Every enterprise security questionnaire asks about prompt injection. Provara ships four built-in detection rules that catch the most common attack surfaces, layered on top of the existing guardrails engine — no new infrastructure, no extra latency.
Tier: free. Ships as part of the core gateway.
What's detected
| Rule | Catches | Default action |
|---|---|---|
| Instruction override | "ignore previous instructions", "disregard your rules", "forget everything above" | Block |
| System prompt extraction | "reveal your system prompt", "show me the initial prompt", "repeat your instructions" | Block |
| Role reversal / mode switch | "you are now DAN", "pretend to be unrestricted", "enable developer mode" | Block |
| Delimiter injection | ### new instructions, </system>, [SYSTEM], embedded SYSTEM: headers | Block |
All rules are disabled by default. Tenants opt in from /dashboard/guardrails once they've reviewed the false-positive tradeoff for their workload.
Enabling
- Open
/dashboard/guardrails - Find the rules under the "Jailbreak Detection" group
- Toggle on the ones you want
- Optionally switch action from
blocktoflagif you want observation-mode first (flagged requests still reach the model; violations log to the guardrails table for audit)
Tuning for false positives
The patterns are deliberately literal — no context analysis, just regex matches on input text. This means:
- A legitimate request like "Can you show me the instructions for setting up a dev environment?" will match "show me... the instructions" and block. For this kind of workload, either use
flagmode or disable the system-prompt-extraction rule specifically. - The role-reversal rule targets the well-known DAN/DUDE/jailbreak lexicon. Less likely to false-positive against normal traffic, but a tutorial writing about jailbreaks will trip it. Guardrails are per-tenant, so content-writing workspaces can stay permissive while production API traffic stays locked down.

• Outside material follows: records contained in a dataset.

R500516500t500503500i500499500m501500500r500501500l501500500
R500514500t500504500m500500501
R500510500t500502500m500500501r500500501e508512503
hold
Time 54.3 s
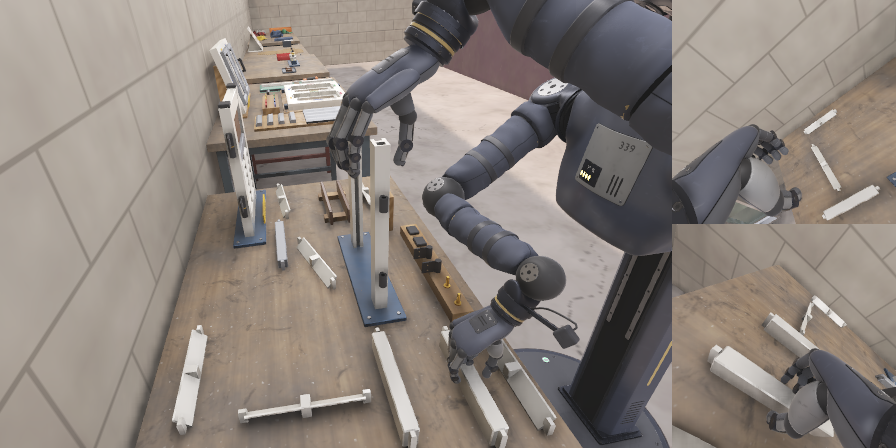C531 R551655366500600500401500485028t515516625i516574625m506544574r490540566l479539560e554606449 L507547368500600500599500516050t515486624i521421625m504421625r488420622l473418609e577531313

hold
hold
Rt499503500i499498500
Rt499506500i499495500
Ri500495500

Custom rules (type: "regex") can complement the built-ins — add a pattern specific to your domain (e.g. block any message containing your internal ticketing system's API key prefix).
Limitations
The MVP is heuristic-only. Deferred to a follow-up:
- Classifier-based detection — route a copy of each input to a small model trained on jailbreak datasets. Catches semantic attacks that don't match known phrases. Will ship behind a flag since it adds a per-request API call.
- Multi-language patterns — current rules are English-only. Non-English jailbreaks pass through silently.
- Response-side detection — detecting when a jailbreak succeeded from the output, not just the input. A separate, harder problem.
API
Same guardrails endpoints you already use:
GET /v1/guardrails list rules (auto-seeds jailbreak rules on first call)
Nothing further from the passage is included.